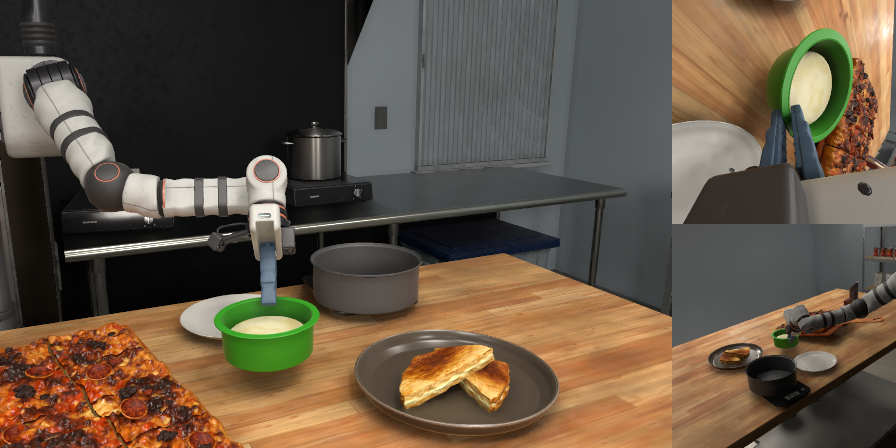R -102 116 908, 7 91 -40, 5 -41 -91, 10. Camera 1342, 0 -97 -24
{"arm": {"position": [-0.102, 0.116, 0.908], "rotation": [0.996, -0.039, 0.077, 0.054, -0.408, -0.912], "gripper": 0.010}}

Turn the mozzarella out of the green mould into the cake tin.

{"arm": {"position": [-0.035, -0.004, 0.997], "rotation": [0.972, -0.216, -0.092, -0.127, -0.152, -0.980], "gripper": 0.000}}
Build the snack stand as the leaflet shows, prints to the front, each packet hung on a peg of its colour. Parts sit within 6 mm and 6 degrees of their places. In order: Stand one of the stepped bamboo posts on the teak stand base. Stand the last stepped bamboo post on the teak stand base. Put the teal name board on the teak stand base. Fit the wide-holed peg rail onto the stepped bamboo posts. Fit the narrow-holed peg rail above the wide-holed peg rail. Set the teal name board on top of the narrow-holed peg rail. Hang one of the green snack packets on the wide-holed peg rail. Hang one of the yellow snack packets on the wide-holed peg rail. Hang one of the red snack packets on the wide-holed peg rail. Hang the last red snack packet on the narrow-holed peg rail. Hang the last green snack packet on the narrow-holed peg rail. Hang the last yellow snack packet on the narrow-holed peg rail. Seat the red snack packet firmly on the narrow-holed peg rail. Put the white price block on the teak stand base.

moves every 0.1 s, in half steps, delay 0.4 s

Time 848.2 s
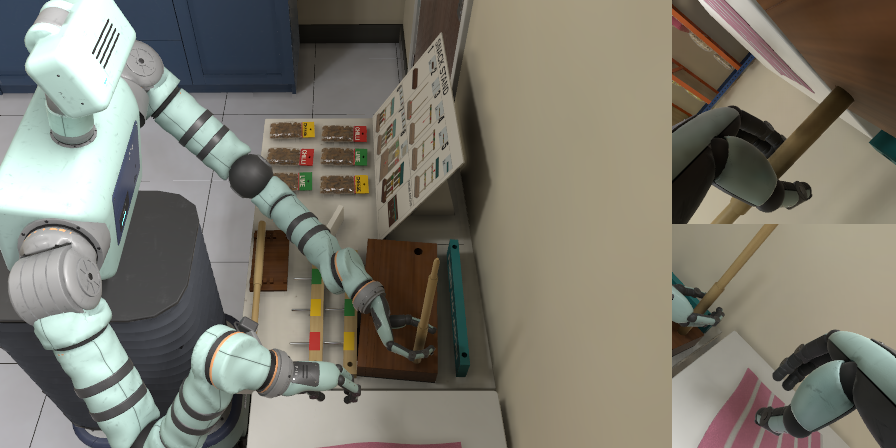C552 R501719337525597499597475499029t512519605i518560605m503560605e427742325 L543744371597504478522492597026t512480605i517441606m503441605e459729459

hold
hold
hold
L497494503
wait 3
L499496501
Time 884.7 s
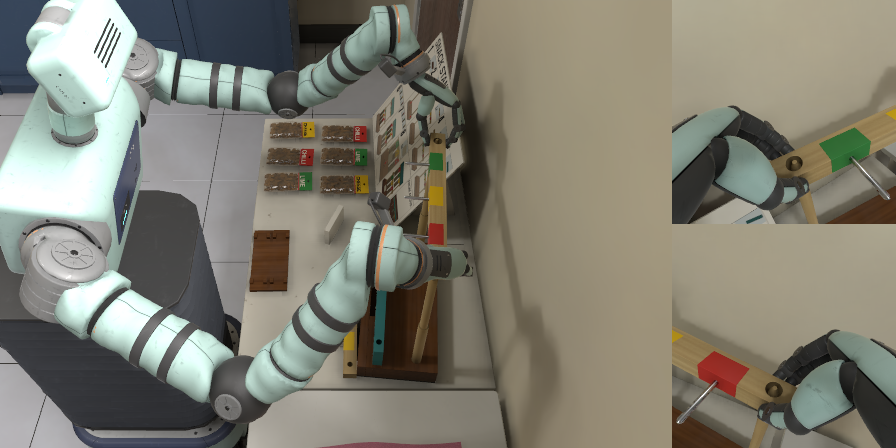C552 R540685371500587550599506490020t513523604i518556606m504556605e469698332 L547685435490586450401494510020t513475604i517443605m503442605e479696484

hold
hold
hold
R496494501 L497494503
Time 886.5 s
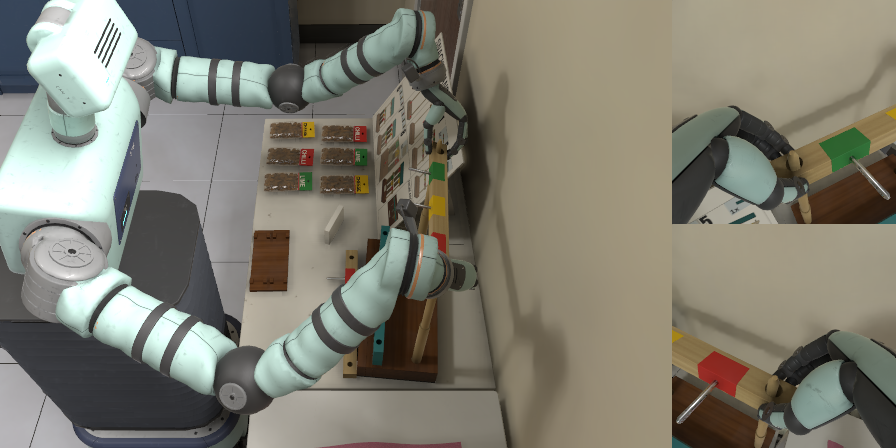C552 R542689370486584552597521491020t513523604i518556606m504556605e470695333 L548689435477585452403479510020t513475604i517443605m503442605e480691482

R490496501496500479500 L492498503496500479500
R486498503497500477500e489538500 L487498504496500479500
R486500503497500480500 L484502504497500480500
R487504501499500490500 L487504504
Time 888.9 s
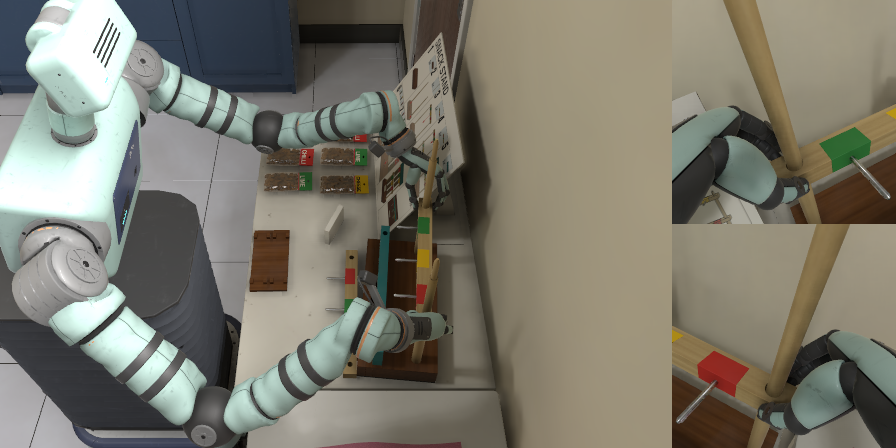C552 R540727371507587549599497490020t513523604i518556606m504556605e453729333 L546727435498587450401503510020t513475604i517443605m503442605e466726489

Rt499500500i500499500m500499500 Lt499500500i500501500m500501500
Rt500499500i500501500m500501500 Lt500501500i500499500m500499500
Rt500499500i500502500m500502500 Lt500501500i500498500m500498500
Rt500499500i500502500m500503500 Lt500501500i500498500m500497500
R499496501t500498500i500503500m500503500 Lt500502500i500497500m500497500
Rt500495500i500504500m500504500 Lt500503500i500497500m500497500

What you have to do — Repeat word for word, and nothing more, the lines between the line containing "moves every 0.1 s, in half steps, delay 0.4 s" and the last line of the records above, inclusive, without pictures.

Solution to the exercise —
moves every 0.1 s, in half steps, delay 0.4 s

Time 848.2 s
C552 R501719337525597499597475499029t512519605i518560605m503560605e427742325 L543744371597504478522492597026t512480605i517441606m503441605e459729459

hold
hold
hold
L497494503
wait 3
L499496501
Time 884.7 s
C552 R540685371500587550599506490020t513523604i518556606m504556605e469698332 L547685435490586450401494510020t513475604i517443605m503442605e479696484

hold
hold
hold
R496494501 L497494503
Time 886.5 s
C552 R542689370486584552597521491020t513523604i518556606m504556605e470695333 L548689435477585452403479510020t513475604i517443605m503442605e480691482

R490496501496500479500 L492498503496500479500
R486498503497500477500e489538500 L487498504496500479500
R486500503497500480500 L484502504497500480500
R487504501499500490500 L487504504
Time 888.9 s
C552 R540727371507587549599497490020t513523604i518556606m504556605e453729333 L546727435498587450401503510020t513475604i517443605m503442605e466726489

Rt499500500i500499500m500499500 Lt499500500i500501500m500501500
Rt500499500i500501500m500501500 Lt500501500i500499500m500499500
Rt500499500i500502500m500502500 Lt500501500i500498500m500498500
Rt500499500i500502500m500503500 Lt500501500i500498500m500497500
R499496501t500498500i500503500m500503500 Lt500502500i500497500m500497500
Rt500495500i500504500m500504500 Lt500503500i500497500m500497500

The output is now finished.